DevOps & Site Reliability Engineer with 3 YOE in building and automating cloud-native infrastructure across AWS & GCP. Skilled in Kubernetes, CI/CD, Infrastructure as Code, and observability tools (Prometheus, Grafana, ELK, APM), with proven expertise in cost optimization, monitoring, and system reliability.

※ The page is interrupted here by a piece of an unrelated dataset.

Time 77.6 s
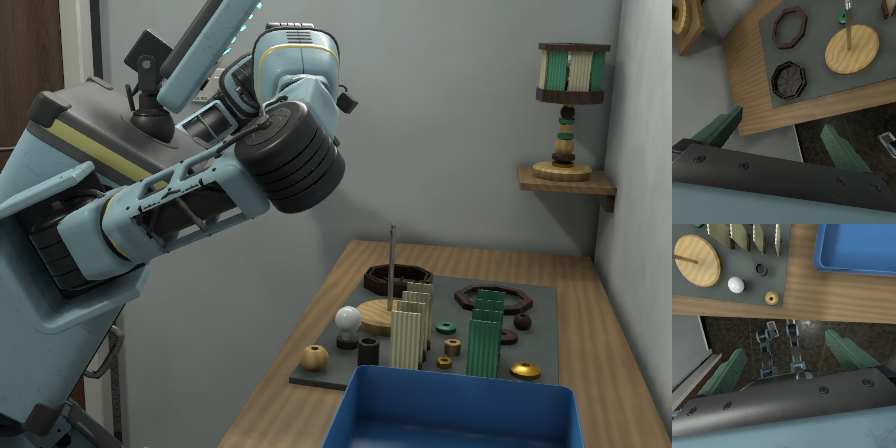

Disaster Recovery & Resilience – Replicated AWS infrastructure (EC2, ECS, EKS, RDS, Route53, SNS, VPC, VPC Peering, Codedeploy, Cloudwatch, Lambda, Elasticache, Auto Scaling Groups, Load Balancers, ECR) to the Hyderabad region using Terraform, ensuring business continuity and high availability
Compliance & Security – Conducted infrastructure audits aligned with ISO 27000 & DPDP standards, enabling certification readiness and strengthening cloud security practices.

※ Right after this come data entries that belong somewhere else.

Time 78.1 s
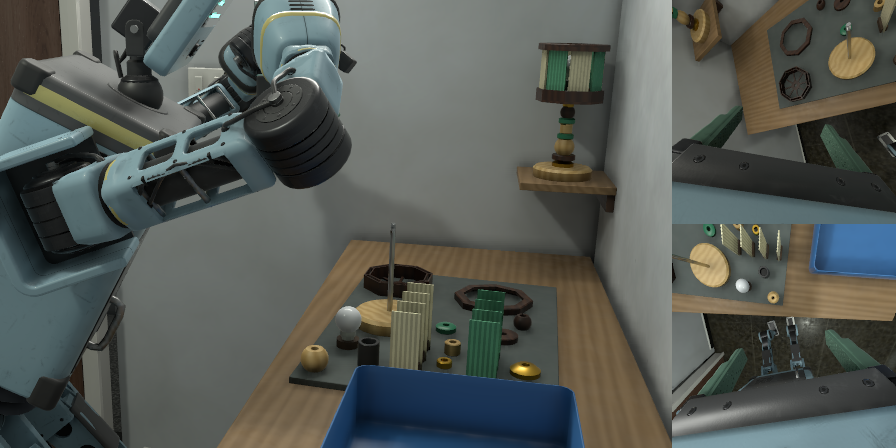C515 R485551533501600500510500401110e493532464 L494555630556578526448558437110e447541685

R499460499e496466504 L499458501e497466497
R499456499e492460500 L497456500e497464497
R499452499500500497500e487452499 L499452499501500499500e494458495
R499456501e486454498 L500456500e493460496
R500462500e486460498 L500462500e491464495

FinOps & Monitoring Optimization – Replaced New Relic with Signoz on EKS, reducing monitoring costs by 55% while enhancing application performance visibility.

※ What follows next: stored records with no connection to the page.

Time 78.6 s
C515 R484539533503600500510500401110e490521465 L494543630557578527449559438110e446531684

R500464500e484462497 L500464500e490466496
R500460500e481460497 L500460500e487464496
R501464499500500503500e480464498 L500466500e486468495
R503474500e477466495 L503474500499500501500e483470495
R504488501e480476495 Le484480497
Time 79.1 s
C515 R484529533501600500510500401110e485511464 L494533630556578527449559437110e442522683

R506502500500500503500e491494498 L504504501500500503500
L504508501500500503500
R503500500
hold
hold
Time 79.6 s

One-Click Environment – provisioning (server setup, RDS DB creation, Parameter Store, Nginx, DNS, CDN, deployment, and testing) to streamline release process using Terraform and Python Boto3.
Cloud Automation – Developed AWS Lambda + Python workflows for incremental RDS backups, scheduled start/stop of EC2 & RDS instances, daily AMI and snapshot creation, and automated cleanup to optimize cost and ensure disaster recovery readiness.
DevOps Engineer
ShopDeck (E-Commerce Company)
06.2024 - 02.2025
CI/CD Optimization – Migrated from GCP Cloud Build to Jenkins, lowering CI/CD costs and improving build pipeline efficiency. Automated deployments with ArgoCD for Kubernetes.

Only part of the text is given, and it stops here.